Na quarta-feira 20, Trump foi obrigado a recuar. Ele assinou um decreto determinando que as famílias presas nas fronteiras sejam mantidas unidas. Um dia depois, determinou às agências governamentais responsáveis pelos cuidados com as crianças que iniciassem as providências para que elas fossem devolvidas aos familiares. O presidente resolveu voltar atrás depois de intensas pressões feitas em todas as esferas. Líderes europeus como Emmanuel Macron, da França, e Angela Merkel, da Alemanha, voltaram a defender uma política mais humana em relação aos refugiados. Representantes dos países mais diretamente afetados, como México e Honduras, reclamaram do tratamento dado aos imigrantes. “É uma política cruel e desumana”, disse Luis Videgaray, secretário de Relações Internacionais do México. O presidente hondurenho, Juan Hernandez, afirmou que a atitude do governo americano “viola o princípio universal do interesse superior da criança.”
A reação do Ministério das Relações Exteriores do Brasil, em geral menos contundente e mais protocolar, também surgiu em outro tom. “O governo brasileiro acompanha com muita preocupação o aumento de casos de menores brasileiros separados de seus pais ou responsáveis que se encontram sob custódia em abrigos dos Estados Unidos, o que configura uma prática cruel e em clara dissonância com instrumentos internacionais de proteção aos direitos das crianças”, posicionou-se o governo brasileiro em nota oficial.

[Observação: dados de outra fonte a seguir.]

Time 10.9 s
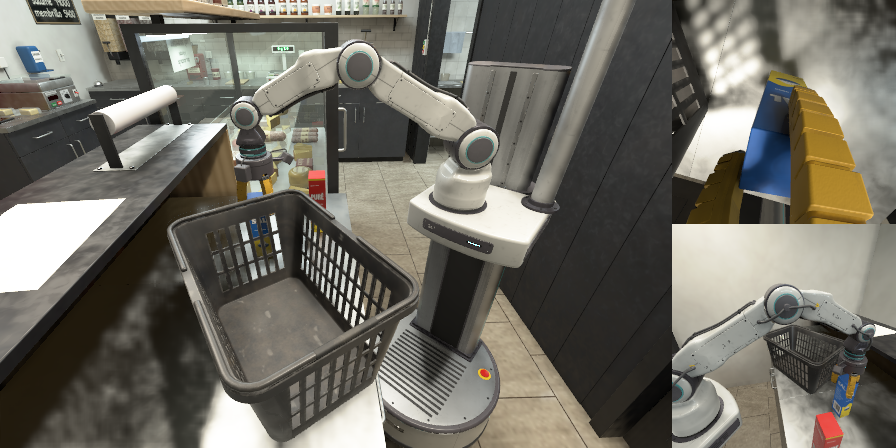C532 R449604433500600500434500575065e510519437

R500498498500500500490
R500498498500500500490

Nos EUA, as críticas partiram de expoentes do partido Democrata, oposicionista, e de membros do próprio partido de Trump, o Republicano. A manifestação mais exemplar de como a questão afetou ambos os partidos aconteceu nas vozes das ex-primeiras-damas Laura Bush, mulher do ex-presidente republicano George Bush, e Michele Obama, esposa do democrata Barack Obama. Na noite da segunda-feira 18, Laura publicou no twitter: “Moro em um estado de fronteira. Aprecio a necessidade de reforçar e de proteger fronteiras internacionais, mas esta política de tolerância zero é cruel. É imoral. E isso quebra meu coração.” Michele compartilhou a mensagem de Laura e escreveu: “Às vezes a realidade transcende os partidos.”
A pressão também foi feita dentro de casa. Uma das filhas de Trump, Ivanka, que trabalha na Casa Branca, e a mulher dele, Melania, pediram publicamente para que o presidente retirasse a determinação. Em uma conversa privada com o pai, Ivanka perguntou: “O que estamos fazendo sobre isso, papai?”. De origem eslovena, Melania, disse no domingo 17 que “detestava” ver crianças separadas dos pais. Em um comunicado, a primeira-dama afirmou: “Precisamos ser um país que respeita as leis, mas também um país que governa com o coração.” Na quinta-feira 21, a primeira-dama visitou abrigos para crianças no Texas, entre eles um serviço onde estavam alojadas sessenta crianças entre cinco e 17 anos separadas recentemente dos pais. A boa vontade de Melania, contudo, esbarrou em uma gafe que repercutiu mal: na viagem, ela trajava uma jaqueta com a frase “I really don’t care. Do u?” estampada nas costas. A tradução é algo como “Eu não me importo. E você?

PRISÃO Em gaiolas, sozinhas e com apenas um colchonete: as crianças vítimas de Trump (Crédito:Divulgação)

Quando idealizou a política de tolerância zero, o presidente americano queria pressionar o congresso americano a endurecer ainda mais as medidas contra a imigração. Entre elas, está a autorização para construir um muro na fronteira com o México, uma de suas promessas de campanha. Foi mais um tiro pela culatra. Será ainda mais difícil vencer a resistência internacional e, agora a interna, depois do que o mundo assistiu. A foto da menina hondurenha aos prantos enquanto sua mãe era revistada por um oficial americano na cidade de McAllen, no Texas, virou o símbolo da crueldade. Ainda bem que, mesmo em meio a tanta monstruosidade, surgiram exemplos de decência humana. Antar Davidson, filho de brasileiros nascido na Califórnia, pediu demissão do Southwest Key, um dos abrigos para onde crianças foram levadas, depois que recebeu a ordem da chefe para que avisasse a três irmãos prestes a serem separados que não podiam se abraçar. “Eu a olhei nos olhos e respondi que sentia muito, mas não poderia fazer o que ela me pediu. Se eu ficasse lá, continuariam a me pedir para fazer coisas que são imorais segundo os padrões globais, não apenas meus.”